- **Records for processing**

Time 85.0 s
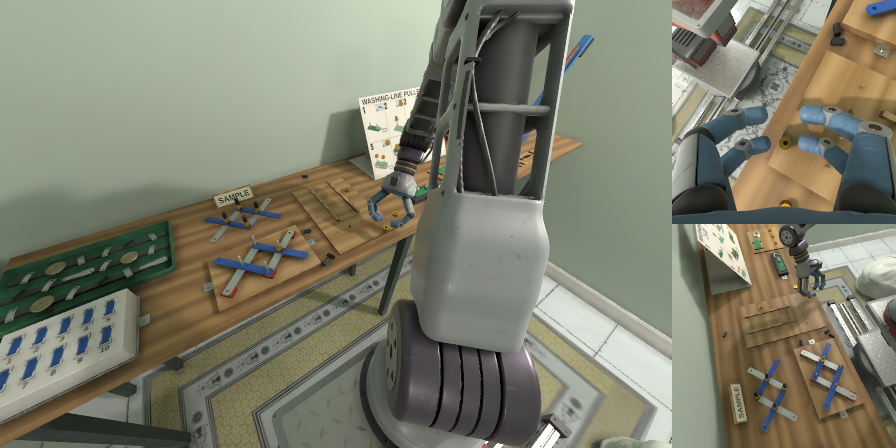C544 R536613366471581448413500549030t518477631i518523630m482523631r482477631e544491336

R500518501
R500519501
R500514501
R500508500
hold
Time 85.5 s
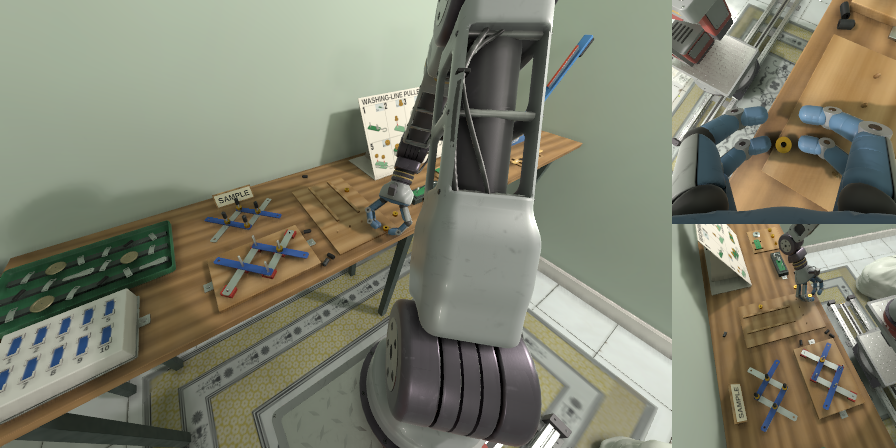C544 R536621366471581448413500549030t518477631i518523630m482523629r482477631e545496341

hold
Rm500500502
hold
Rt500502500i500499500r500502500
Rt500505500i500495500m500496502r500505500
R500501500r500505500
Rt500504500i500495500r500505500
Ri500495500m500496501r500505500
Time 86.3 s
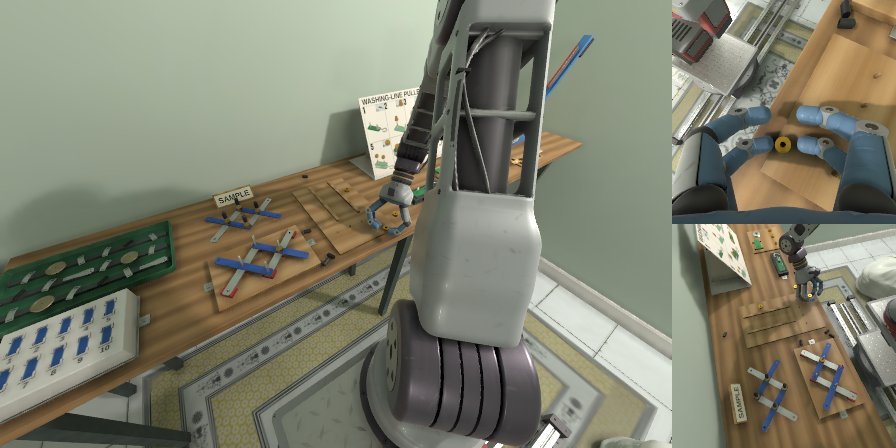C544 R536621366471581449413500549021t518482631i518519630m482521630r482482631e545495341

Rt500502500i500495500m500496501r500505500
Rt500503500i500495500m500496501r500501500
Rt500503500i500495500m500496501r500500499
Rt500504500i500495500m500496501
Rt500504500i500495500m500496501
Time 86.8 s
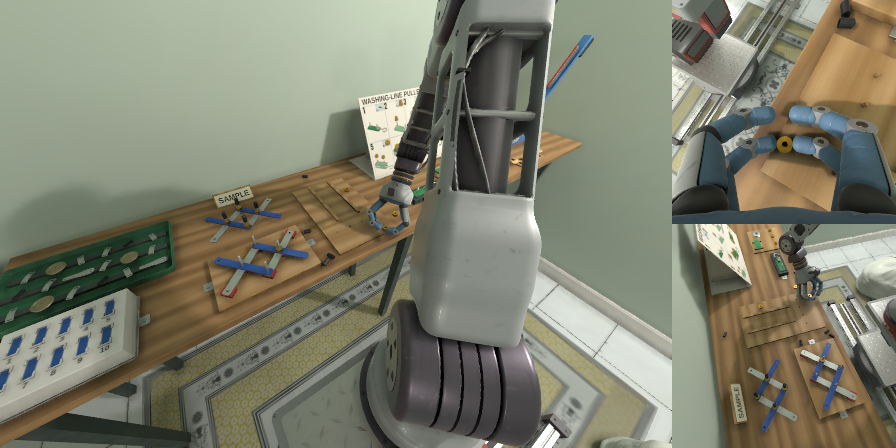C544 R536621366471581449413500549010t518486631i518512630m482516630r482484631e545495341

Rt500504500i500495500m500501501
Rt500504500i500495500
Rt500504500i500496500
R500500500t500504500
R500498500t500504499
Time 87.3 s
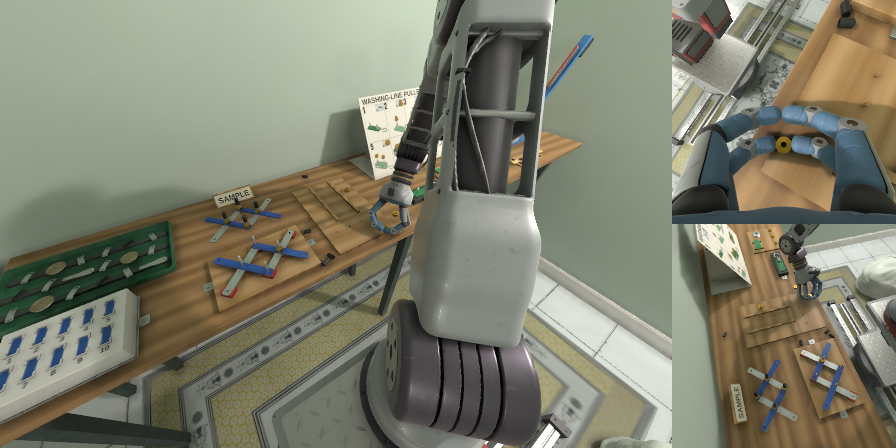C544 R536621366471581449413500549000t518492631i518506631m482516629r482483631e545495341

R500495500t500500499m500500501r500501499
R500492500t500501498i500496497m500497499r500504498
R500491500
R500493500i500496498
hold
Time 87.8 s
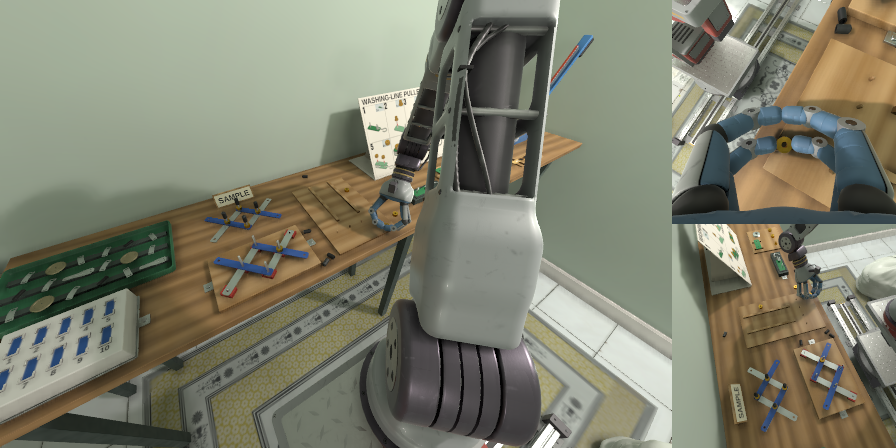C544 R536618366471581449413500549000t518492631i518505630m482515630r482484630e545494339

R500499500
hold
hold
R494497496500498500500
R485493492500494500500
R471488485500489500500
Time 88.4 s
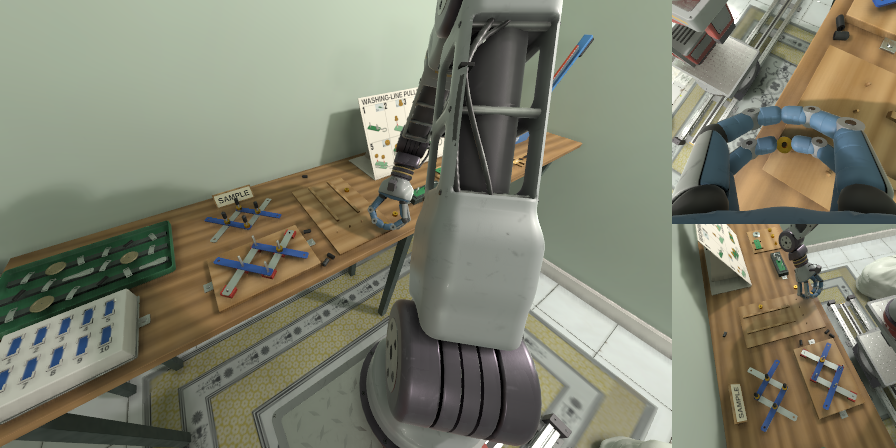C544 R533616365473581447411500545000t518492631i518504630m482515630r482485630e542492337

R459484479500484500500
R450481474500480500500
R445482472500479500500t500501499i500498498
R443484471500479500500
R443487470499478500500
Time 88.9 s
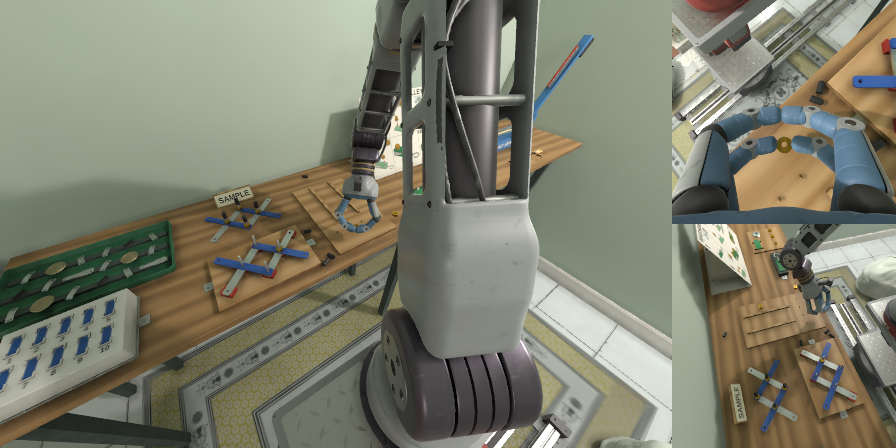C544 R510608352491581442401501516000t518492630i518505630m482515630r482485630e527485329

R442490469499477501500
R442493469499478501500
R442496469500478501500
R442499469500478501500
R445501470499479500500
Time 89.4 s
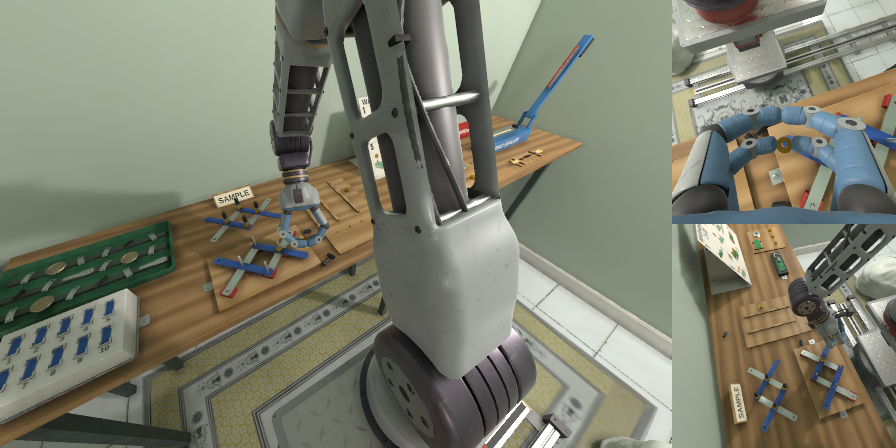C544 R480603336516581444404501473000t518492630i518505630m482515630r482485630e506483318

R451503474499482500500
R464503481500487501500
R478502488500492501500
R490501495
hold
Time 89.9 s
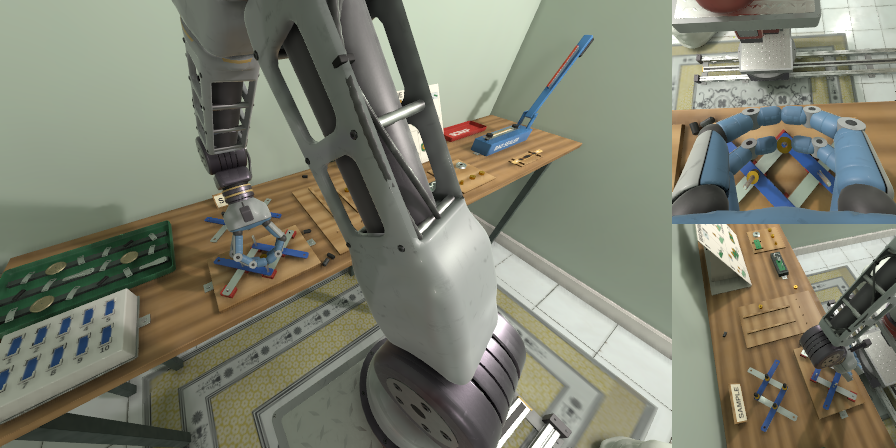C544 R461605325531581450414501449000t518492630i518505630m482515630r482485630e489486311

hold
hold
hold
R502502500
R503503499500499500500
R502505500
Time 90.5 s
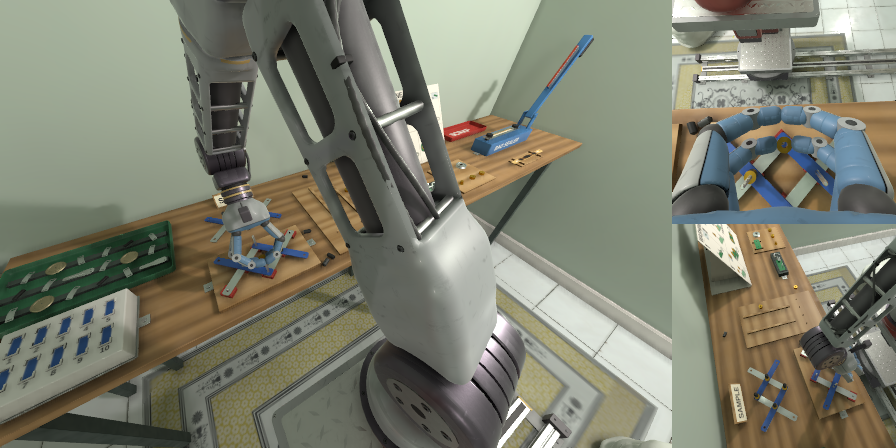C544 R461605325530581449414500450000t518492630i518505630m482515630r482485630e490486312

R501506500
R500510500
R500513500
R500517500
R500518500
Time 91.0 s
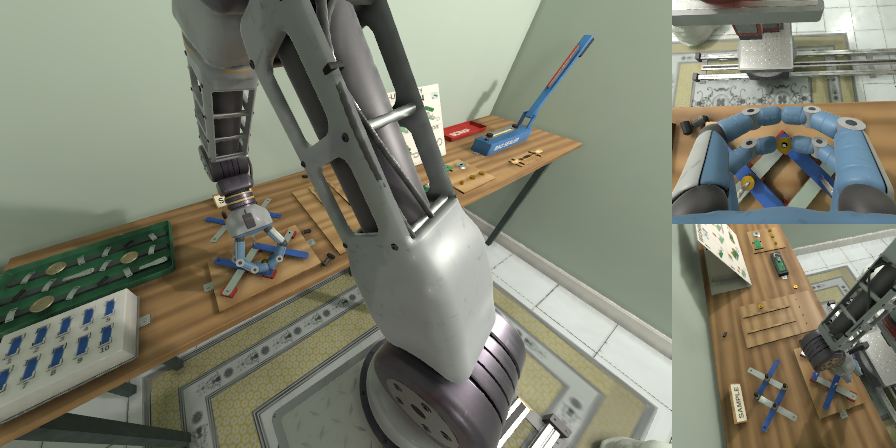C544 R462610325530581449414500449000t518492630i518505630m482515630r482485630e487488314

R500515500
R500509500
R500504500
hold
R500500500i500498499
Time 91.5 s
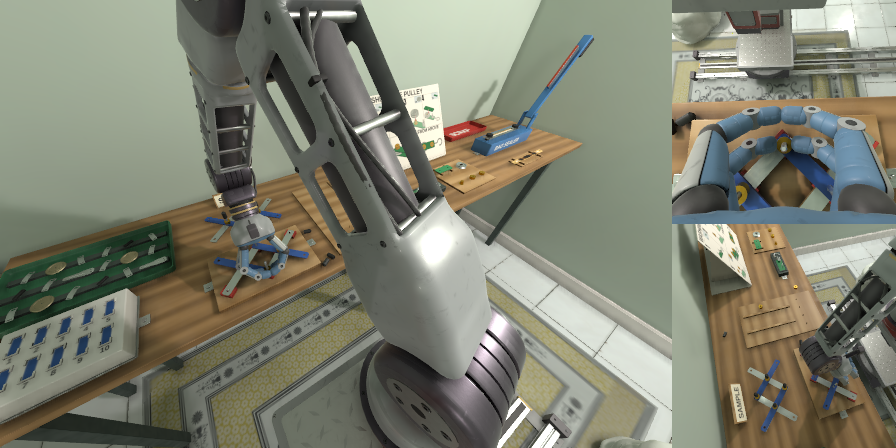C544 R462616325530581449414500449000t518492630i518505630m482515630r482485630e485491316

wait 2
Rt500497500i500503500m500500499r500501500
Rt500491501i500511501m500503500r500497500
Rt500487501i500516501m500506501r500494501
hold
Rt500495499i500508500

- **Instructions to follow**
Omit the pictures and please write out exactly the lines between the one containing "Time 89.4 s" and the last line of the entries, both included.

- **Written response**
Time 89.4 s
C544 R480603336516581444404501473000t518492630i518505630m482515630r482485630e506483318

R451503474499482500500
R464503481500487501500
R478502488500492501500
R490501495
hold
Time 89.9 s
C544 R461605325531581450414501449000t518492630i518505630m482515630r482485630e489486311

hold
hold
hold
R502502500
R503503499500499500500
R502505500
Time 90.5 s
C544 R461605325530581449414500450000t518492630i518505630m482515630r482485630e490486312

R501506500
R500510500
R500513500
R500517500
R500518500
Time 91.0 s
C544 R462610325530581449414500449000t518492630i518505630m482515630r482485630e487488314

R500515500
R500509500
R500504500
hold
R500500500i500498499
Time 91.5 s
C544 R462616325530581449414500449000t518492630i518505630m482515630r482485630e485491316

wait 2
Rt500497500i500503500m500500499r500501500
Rt500491501i500511501m500503500r500497500
Rt500487501i500516501m500506501r500494501
hold
Rt500495499i500508500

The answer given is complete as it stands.